As you see replacing values with variables shouldn't affect the test readability while you choose proper names for UI elements. We can also recommend to store user names, passwords, etc in bootstrap too. It will be automatically included on each test run. Use it.

Tip 2: Use PageObject

The PageObject is a pattern very popular among QA automation professionals. PageObject allows us to organize variables from a previous tip in more structured way. Instead of using raw variables we will group them into a class and use them in test and helpers.

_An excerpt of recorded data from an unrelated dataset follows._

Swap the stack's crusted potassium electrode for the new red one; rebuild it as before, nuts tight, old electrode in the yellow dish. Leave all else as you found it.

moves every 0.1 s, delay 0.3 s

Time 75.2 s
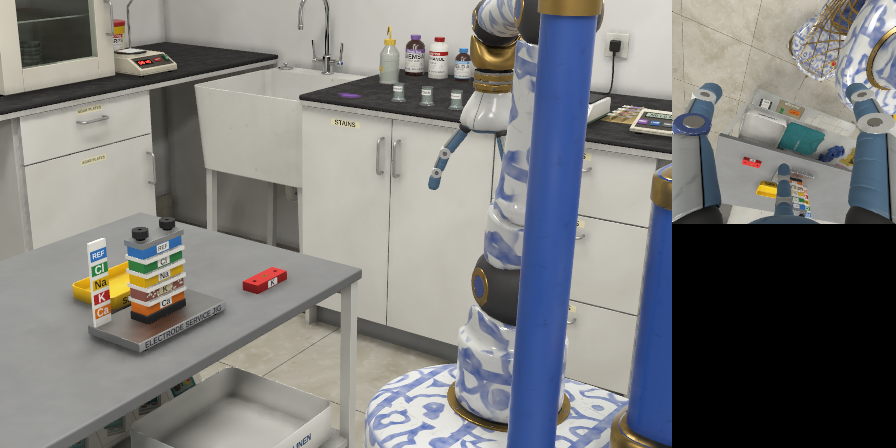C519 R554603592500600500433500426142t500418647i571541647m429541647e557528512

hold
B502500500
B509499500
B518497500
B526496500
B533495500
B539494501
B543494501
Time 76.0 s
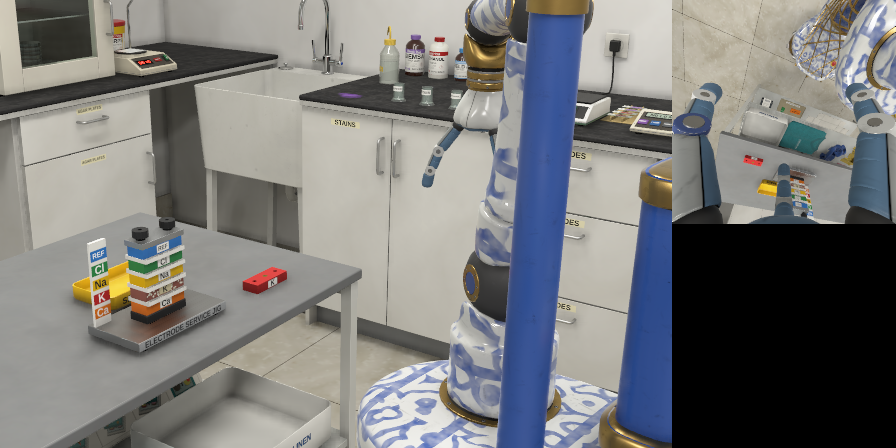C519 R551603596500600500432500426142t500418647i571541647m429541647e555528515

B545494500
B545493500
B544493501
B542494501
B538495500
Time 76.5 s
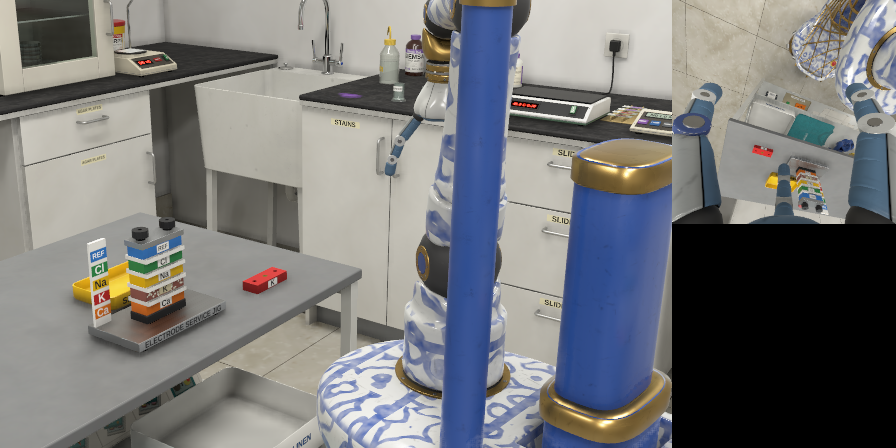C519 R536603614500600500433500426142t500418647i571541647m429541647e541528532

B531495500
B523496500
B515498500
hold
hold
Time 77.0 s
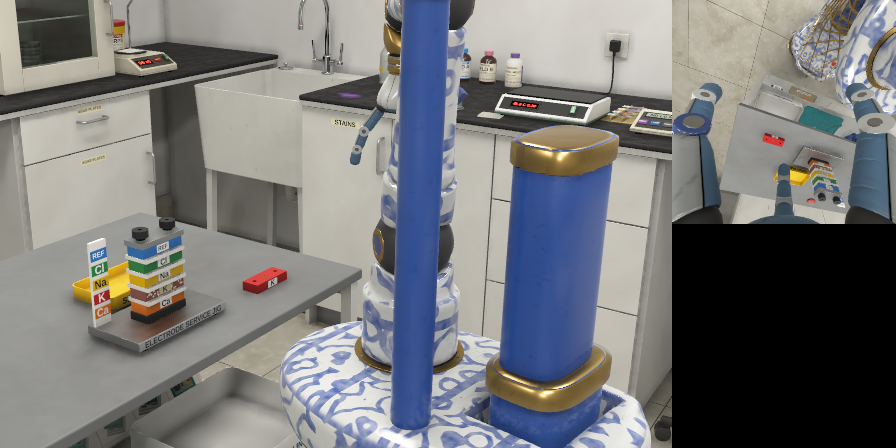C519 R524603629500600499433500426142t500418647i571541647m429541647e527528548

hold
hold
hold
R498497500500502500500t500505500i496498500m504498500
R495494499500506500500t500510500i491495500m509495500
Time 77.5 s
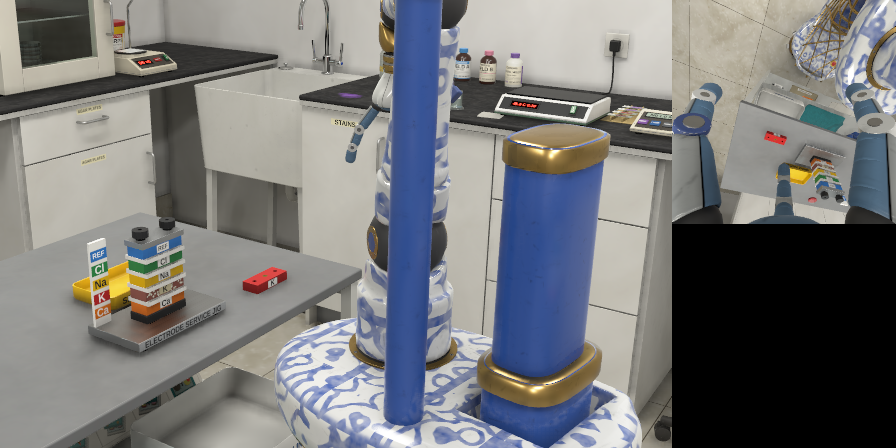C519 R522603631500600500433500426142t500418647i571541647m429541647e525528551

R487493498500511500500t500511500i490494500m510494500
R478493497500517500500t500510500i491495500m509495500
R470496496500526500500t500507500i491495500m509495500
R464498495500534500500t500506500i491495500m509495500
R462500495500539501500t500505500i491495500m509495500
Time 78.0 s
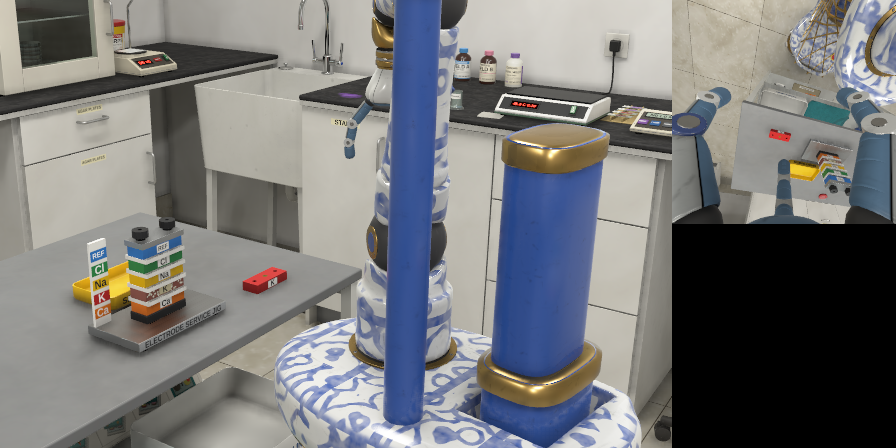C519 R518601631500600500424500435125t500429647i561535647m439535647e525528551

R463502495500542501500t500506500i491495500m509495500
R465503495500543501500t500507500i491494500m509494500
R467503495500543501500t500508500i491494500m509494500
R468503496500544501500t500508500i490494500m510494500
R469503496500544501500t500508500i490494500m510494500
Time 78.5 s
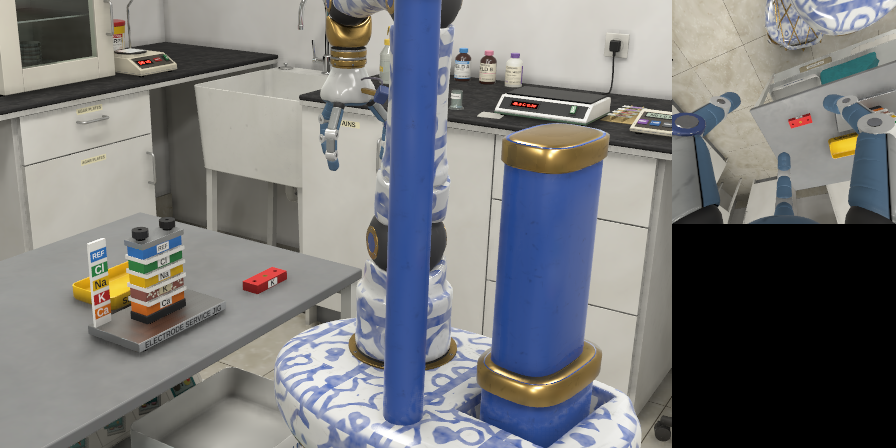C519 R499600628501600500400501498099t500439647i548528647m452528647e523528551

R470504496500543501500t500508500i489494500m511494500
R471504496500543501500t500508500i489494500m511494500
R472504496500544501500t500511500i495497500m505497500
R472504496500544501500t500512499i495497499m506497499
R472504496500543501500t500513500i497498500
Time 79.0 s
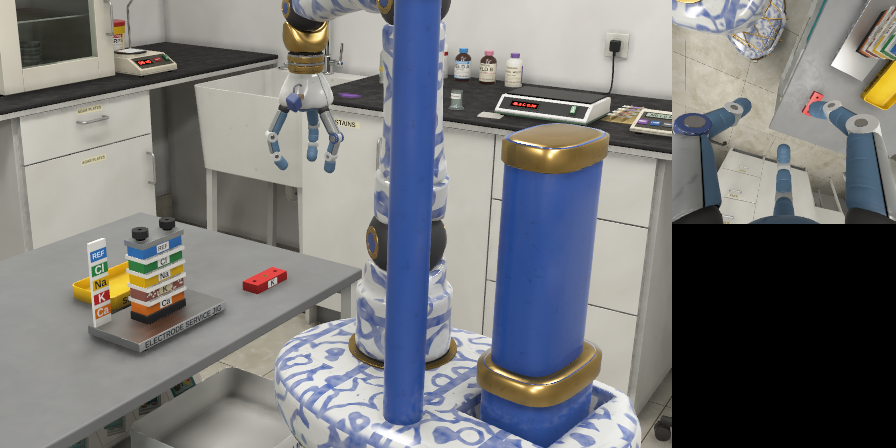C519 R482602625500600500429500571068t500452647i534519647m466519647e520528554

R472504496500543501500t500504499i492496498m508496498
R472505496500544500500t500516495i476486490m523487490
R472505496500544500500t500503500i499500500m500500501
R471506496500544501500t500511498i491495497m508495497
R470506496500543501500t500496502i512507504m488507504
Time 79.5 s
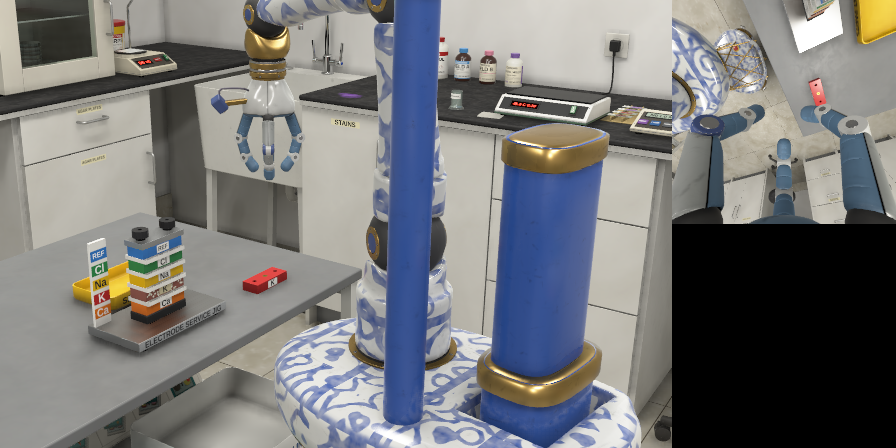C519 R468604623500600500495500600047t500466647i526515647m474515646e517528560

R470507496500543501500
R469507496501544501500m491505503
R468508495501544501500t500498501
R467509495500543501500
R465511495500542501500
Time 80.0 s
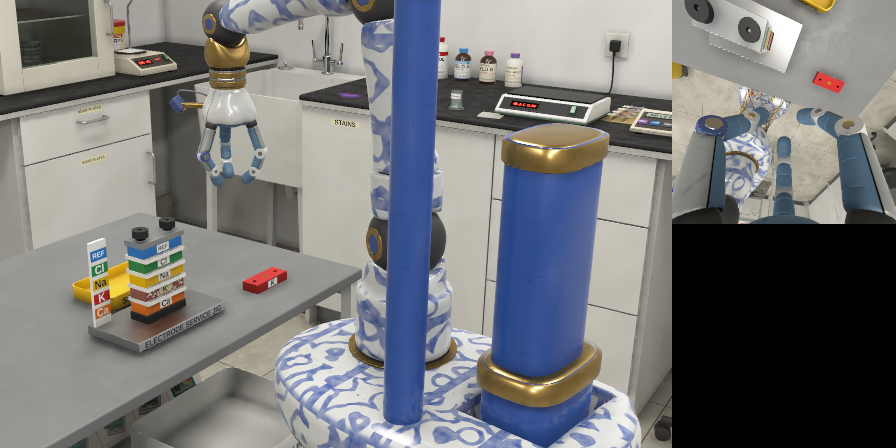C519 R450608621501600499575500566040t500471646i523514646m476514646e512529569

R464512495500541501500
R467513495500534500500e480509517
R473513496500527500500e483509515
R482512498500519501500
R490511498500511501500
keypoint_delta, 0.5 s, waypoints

But classes and constants can't be added to _bootstrap, because bootstrap will be loaded before each test, so it will trigger an error: "Fatal: Cannot redeclare class". Let's deal with that by creating a new PHP file for TodoTask page class:

In tests/acceptance/_todoTaskPage.php:

<?php
class TodoTaskPage {
    const URL = '/tasks';

    static $add_button = 'Add';
    static $new_field = 'New Task';
    static $list = '#tasks';   
}
?>

Let's add it to tests/acceptance/_bootstrap.php:

<?php
require_once '_todoTaskPage.php';
?>

In this case you won't get lost in where which UI element is located. Because in PageObject pattern the UI element is bound to a page, which we defined by the URL property. And here is the updated test:

<?php
$I = new WebGuy($scenario);
$I->wantTo('create todo task');
$I->amOnPage(TodoTaskPage::URL);
$I->fillField(TodoTaskPage::$new_field,'Update a blog');
$I->click(TodoTaskPage::$add_button);
$I->see('Update a blog', TodoTaskPage::$list);
?>

After this update we have all the UI elements for todo task page kept in one place. Using and IDE you can easily find the right element and insert it into any test of your suite. Despite the raw variables classes and constants are accessible in helpers and unit tests. Also you can improve the page object classes with PHP's OOP power. If you are using PHP 5.4 you can include global UI elements (menus, breadcrumbs) with traits.

Lets create a trait for menu component in tests/acceptance/_menu.php:

<?php
trait GlobalMenu {
    public static $global_menu = "//div[@id=menu]";

    public static function menuItem($index)
    {
        return self::$global_menu.'/ul/['.$index.']';
    }
}
?>

We add it to tests/acceptance/_bootstrap.php:

<?php
require_once '_menu.php';
require_once '_todoTaskPage.php';
?>

And we are using it in previously declared TodoTaskPage:

<?php
class TodoTaskPage {

    use GlobalMenu;

    const URL = '/tasks';

    static $add_button = 'Add';
    static $new_field = 'New Task';
    static $list = '#tasks';   
}
?>

And now we can use properties and methods of a trait included in class. Thus, TodoTaskPage, as any class that uses GlobalMenu trait can access a menu. Let's write a new test for checking that menu contains a button to create a task.

<?php
$I = new WebGuy($scenario);
$I->wantTo('check task creation link is in a menu');
$I->amOnPage(TodoTaskPage::URL);
$I->see('Create Task', TodoTaskPage::menuItem(3));
?>

If you think on layout components as a traits and pages as classes, you can reorganize your UI elements in a very flexible way. Changes in markup or texts won't affect a tests, as you can easily update all the tests that rely on that element. You can even teach your template developer to update the corresponding PageObject each time she changes template.

Conclusion

Codeception is simple, yet powerful tool for test automation. If you plan to use test automation for the enterprise level projects, it's better to start with proper organization. As we think on architecture before writing the first line of code, we should think on scalable architecture of tests platform. Using PageObject and variables can dramatically improve the reusability (and keep KISS and DRY principles) of your tests.